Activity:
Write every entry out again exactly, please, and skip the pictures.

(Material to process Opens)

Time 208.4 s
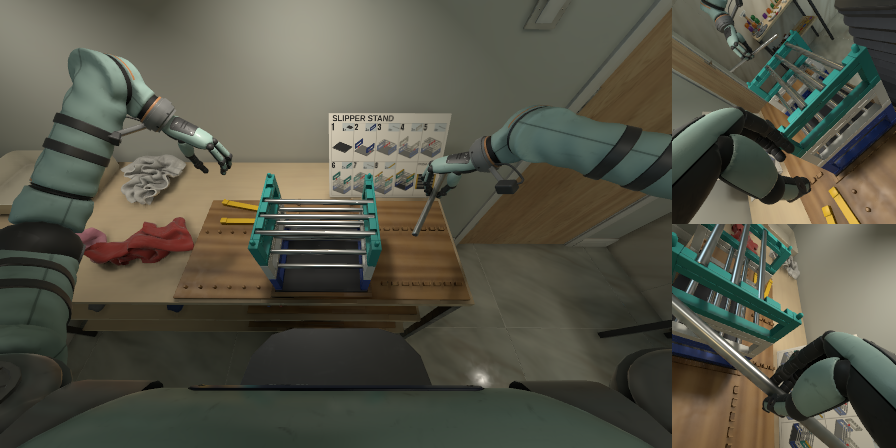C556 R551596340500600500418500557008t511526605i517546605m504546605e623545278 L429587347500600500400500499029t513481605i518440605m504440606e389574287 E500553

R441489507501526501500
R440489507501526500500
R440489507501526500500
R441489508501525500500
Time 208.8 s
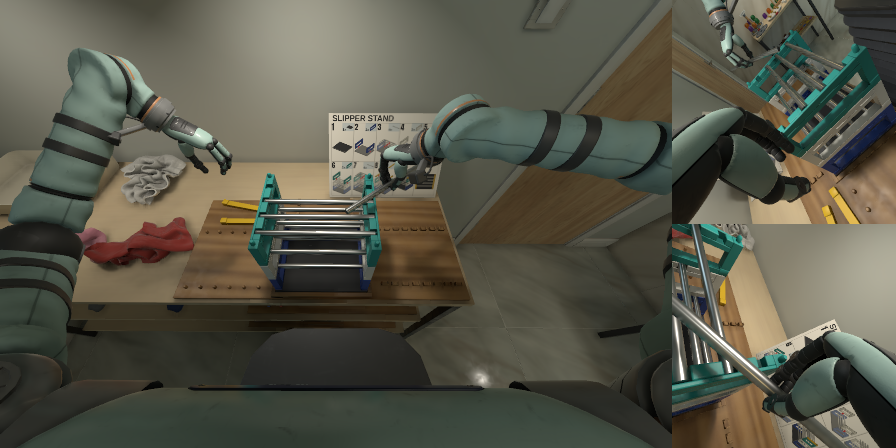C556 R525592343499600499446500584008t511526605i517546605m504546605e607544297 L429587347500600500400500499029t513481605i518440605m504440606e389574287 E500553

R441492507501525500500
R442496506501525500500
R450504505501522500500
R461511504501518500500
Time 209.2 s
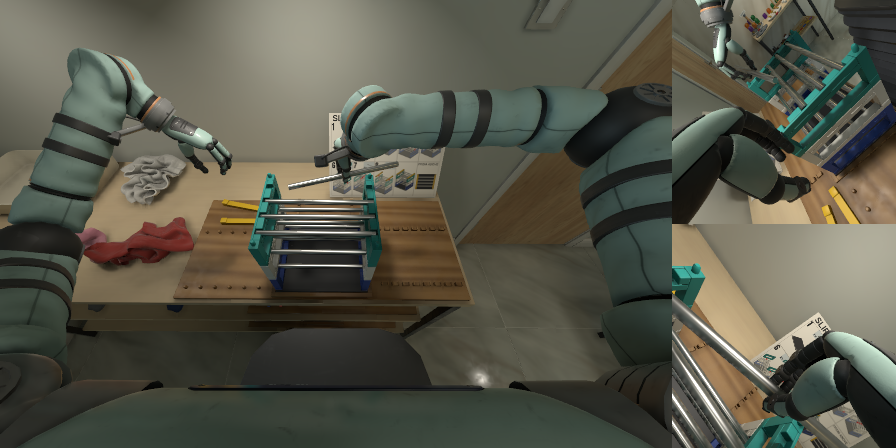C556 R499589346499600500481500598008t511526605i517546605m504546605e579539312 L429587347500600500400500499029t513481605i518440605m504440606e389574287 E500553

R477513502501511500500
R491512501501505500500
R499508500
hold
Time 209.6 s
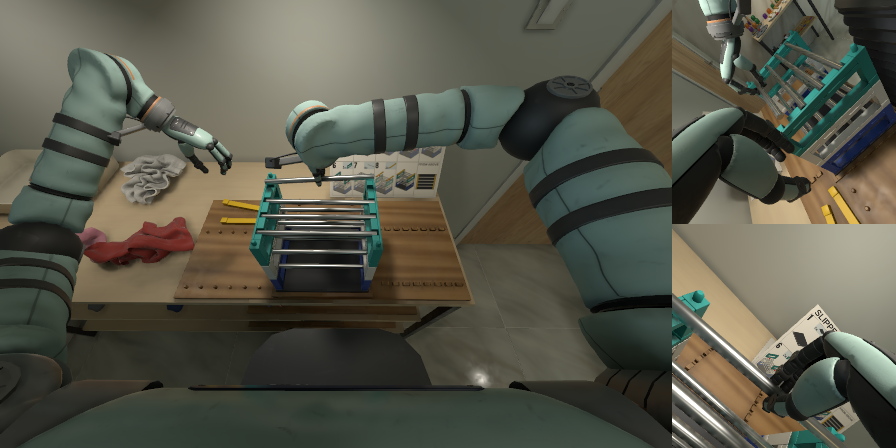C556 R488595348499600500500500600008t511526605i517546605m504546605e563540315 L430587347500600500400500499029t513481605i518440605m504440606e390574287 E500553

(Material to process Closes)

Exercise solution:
Time 208.4 s
C556 R551596340500600500418500557008t511526605i517546605m504546605e623545278 L429587347500600500400500499029t513481605i518440605m504440606e389574287 E500553

R441489507501526501500
R440489507501526500500
R440489507501526500500
R441489508501525500500
Time 208.8 s
C556 R525592343499600499446500584008t511526605i517546605m504546605e607544297 L429587347500600500400500499029t513481605i518440605m504440606e389574287 E500553

R441492507501525500500
R442496506501525500500
R450504505501522500500
R461511504501518500500
Time 209.2 s
C556 R499589346499600500481500598008t511526605i517546605m504546605e579539312 L429587347500600500400500499029t513481605i518440605m504440606e389574287 E500553

R477513502501511500500
R491512501501505500500
R499508500
hold
Time 209.6 s
C556 R488595348499600500500500600008t511526605i517546605m504546605e563540315 L430587347500600500400500499029t513481605i518440605m504440606e390574287 E500553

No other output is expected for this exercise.